From this project's perspective, we classify the software in a system into the following categories. With each category, we will have diffrent approaches (techniques and heuristics) in order to tackle the big challenges mentioned above.

Category OS Type of program Open/Closed How From Approach [Chall1-Chall2]
1-1 Linux Any Open Downloaded GitHub [S-A]
1-2 Linux Any Open Downloaded Others [S-B]
1-3 Linux Any Open Cloned Any [S-C]
1-4 Linux Any Closed Downloaded Others [S-B]
1-5 Linux ELF Open Compiled Local dir -
2-1 Windows Any Open Downloaded GitHub -
2-2 Windows Any Open Downloaded Others -
2-3 Windows Any Open Cloned Any -
2-4 Windows Any Closed Downloaded Others -
2-5 Windows PE Open Compiled Local dir -
  • Notes:
    • Others: Any other wesbites rather than GitHub.
    • Local dir: could be Downloaded or Cloned from GitHub or any Other websites.
    • Example: Browser extensions can fall into category 1-4 (or 2-4).
    • S: Simple approach for Challenge-1.
    • A, B, C: Approaches for Challenge-2.

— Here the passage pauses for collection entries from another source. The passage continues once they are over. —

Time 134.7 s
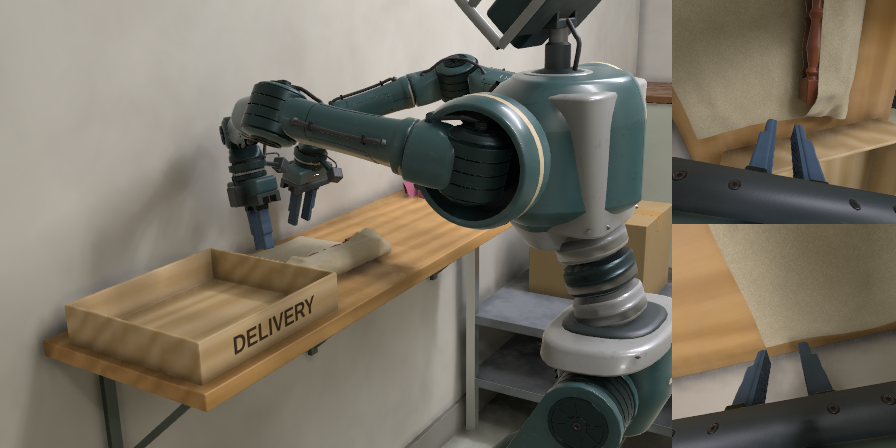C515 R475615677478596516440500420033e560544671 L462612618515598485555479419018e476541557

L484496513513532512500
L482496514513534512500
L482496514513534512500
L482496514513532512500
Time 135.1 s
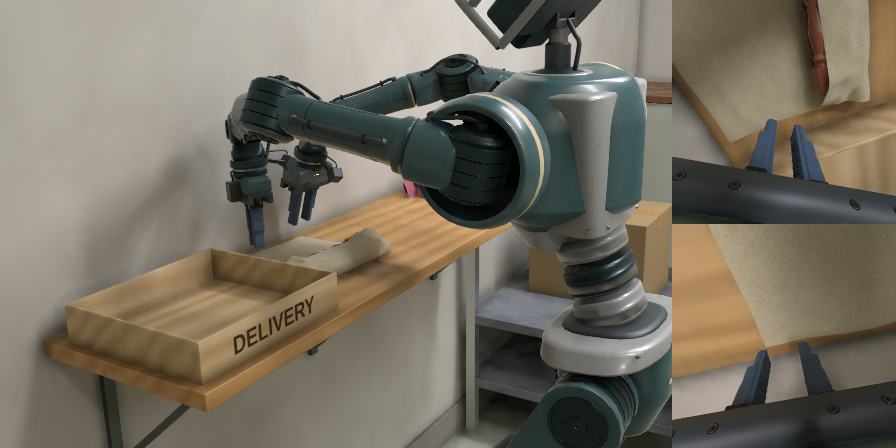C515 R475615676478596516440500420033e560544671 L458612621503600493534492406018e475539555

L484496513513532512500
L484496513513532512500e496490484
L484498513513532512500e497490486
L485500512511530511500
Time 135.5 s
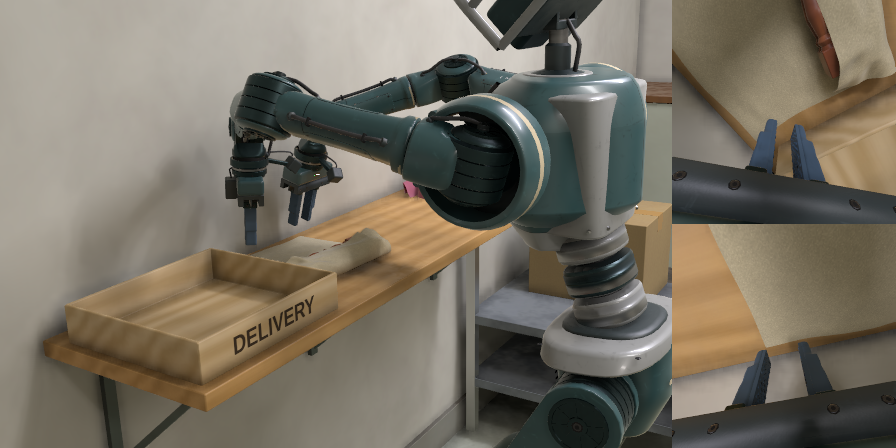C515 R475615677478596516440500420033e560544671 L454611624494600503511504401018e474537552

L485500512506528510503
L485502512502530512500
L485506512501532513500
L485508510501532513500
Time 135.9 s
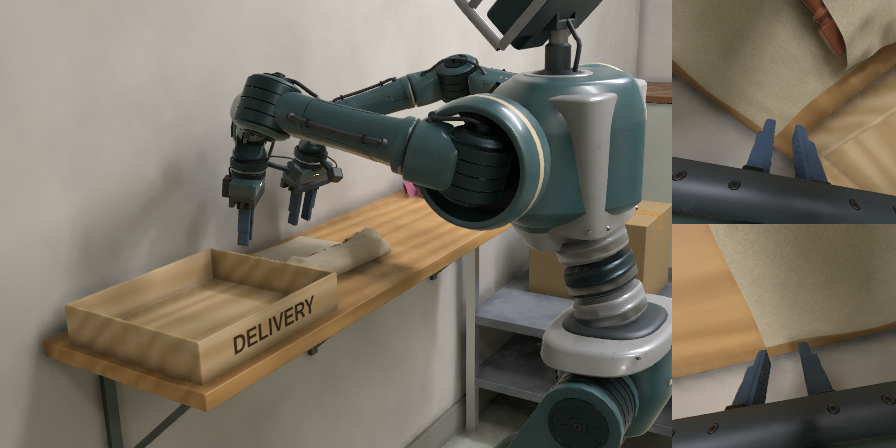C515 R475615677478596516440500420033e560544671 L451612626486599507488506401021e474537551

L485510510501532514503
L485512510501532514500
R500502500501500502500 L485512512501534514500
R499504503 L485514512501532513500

Scope of this semester project

In the duration of this semester project (2017-SPRING-41), we focus on some approaches ([A], [B], [C]) to tackle the Challenge-2 with Open source softwares, the operating system is Linux.

A simple aproach ([S]) for Challenge-1 is also implemented. Limitation will be disussed and some suggestions for improvement will be stated.

Methodology

Challenge 1

Algorithm [S]: Simple way to detect creation date of a program.

  • Hypothesis:
    • H1: All the files inside program directory has the same creation date.
    • H2: All the files have been untouched since it was installed to the system. (It means, file's Modified Date equals to its Creation Date).
  • Input: A directory path
  • Output: A date when the package was created.
  1. Choose any file path in the directory.
  2. Use stat command to get its time of data modification (with %Y or %y parameters).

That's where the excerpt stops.